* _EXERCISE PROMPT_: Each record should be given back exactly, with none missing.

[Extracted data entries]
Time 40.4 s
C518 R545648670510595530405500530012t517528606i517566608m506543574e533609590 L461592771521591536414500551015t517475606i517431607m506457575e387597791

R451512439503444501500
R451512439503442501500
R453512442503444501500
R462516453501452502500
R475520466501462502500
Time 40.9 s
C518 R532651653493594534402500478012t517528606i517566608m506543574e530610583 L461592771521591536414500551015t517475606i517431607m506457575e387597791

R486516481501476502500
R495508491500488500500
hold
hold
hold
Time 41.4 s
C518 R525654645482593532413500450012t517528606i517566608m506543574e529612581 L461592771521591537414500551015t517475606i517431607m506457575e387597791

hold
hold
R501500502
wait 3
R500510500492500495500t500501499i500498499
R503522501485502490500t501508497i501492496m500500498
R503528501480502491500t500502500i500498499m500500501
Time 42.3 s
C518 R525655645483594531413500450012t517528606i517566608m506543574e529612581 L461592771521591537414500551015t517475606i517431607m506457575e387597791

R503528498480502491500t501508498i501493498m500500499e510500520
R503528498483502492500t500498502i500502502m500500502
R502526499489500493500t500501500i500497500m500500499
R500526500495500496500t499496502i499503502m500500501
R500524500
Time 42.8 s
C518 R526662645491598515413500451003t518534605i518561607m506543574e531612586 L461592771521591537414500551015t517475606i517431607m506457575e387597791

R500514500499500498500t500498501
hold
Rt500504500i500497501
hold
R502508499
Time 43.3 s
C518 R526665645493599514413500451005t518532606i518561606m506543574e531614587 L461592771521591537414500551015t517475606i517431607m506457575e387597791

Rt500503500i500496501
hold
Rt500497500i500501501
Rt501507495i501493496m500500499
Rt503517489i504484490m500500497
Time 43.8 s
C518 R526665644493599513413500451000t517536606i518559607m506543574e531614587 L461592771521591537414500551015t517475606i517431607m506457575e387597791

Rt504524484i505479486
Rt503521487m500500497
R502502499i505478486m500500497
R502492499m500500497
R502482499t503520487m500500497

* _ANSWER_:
Time 40.4 s
C518 R545648670510595530405500530012t517528606i517566608m506543574e533609590 L461592771521591536414500551015t517475606i517431607m506457575e387597791

R451512439503444501500
R451512439503442501500
R453512442503444501500
R462516453501452502500
R475520466501462502500
Time 40.9 s
C518 R532651653493594534402500478012t517528606i517566608m506543574e530610583 L461592771521591536414500551015t517475606i517431607m506457575e387597791

R486516481501476502500
R495508491500488500500
hold
hold
hold
Time 41.4 s
C518 R525654645482593532413500450012t517528606i517566608m506543574e529612581 L461592771521591537414500551015t517475606i517431607m506457575e387597791

hold
hold
R501500502
wait 3
R500510500492500495500t500501499i500498499
R503522501485502490500t501508497i501492496m500500498
R503528501480502491500t500502500i500498499m500500501
Time 42.3 s
C518 R525655645483594531413500450012t517528606i517566608m506543574e529612581 L461592771521591537414500551015t517475606i517431607m506457575e387597791

R503528498480502491500t501508498i501493498m500500499e510500520
R503528498483502492500t500498502i500502502m500500502
R502526499489500493500t500501500i500497500m500500499
R500526500495500496500t499496502i499503502m500500501
R500524500
Time 42.8 s
C518 R526662645491598515413500451003t518534605i518561607m506543574e531612586 L461592771521591537414500551015t517475606i517431607m506457575e387597791

R500514500499500498500t500498501
hold
Rt500504500i500497501
hold
R502508499
Time 43.3 s
C518 R526665645493599514413500451005t518532606i518561606m506543574e531614587 L461592771521591537414500551015t517475606i517431607m506457575e387597791

Rt500503500i500496501
hold
Rt500497500i500501501
Rt501507495i501493496m500500499
Rt503517489i504484490m500500497
Time 43.8 s
C518 R526665644493599513413500451000t517536606i518559607m506543574e531614587 L461592771521591537414500551015t517475606i517431607m506457575e387597791

Rt504524484i505479486
Rt503521487m500500497
R502502499i505478486m500500497
R502492499m500500497
R502482499t503520487m500500497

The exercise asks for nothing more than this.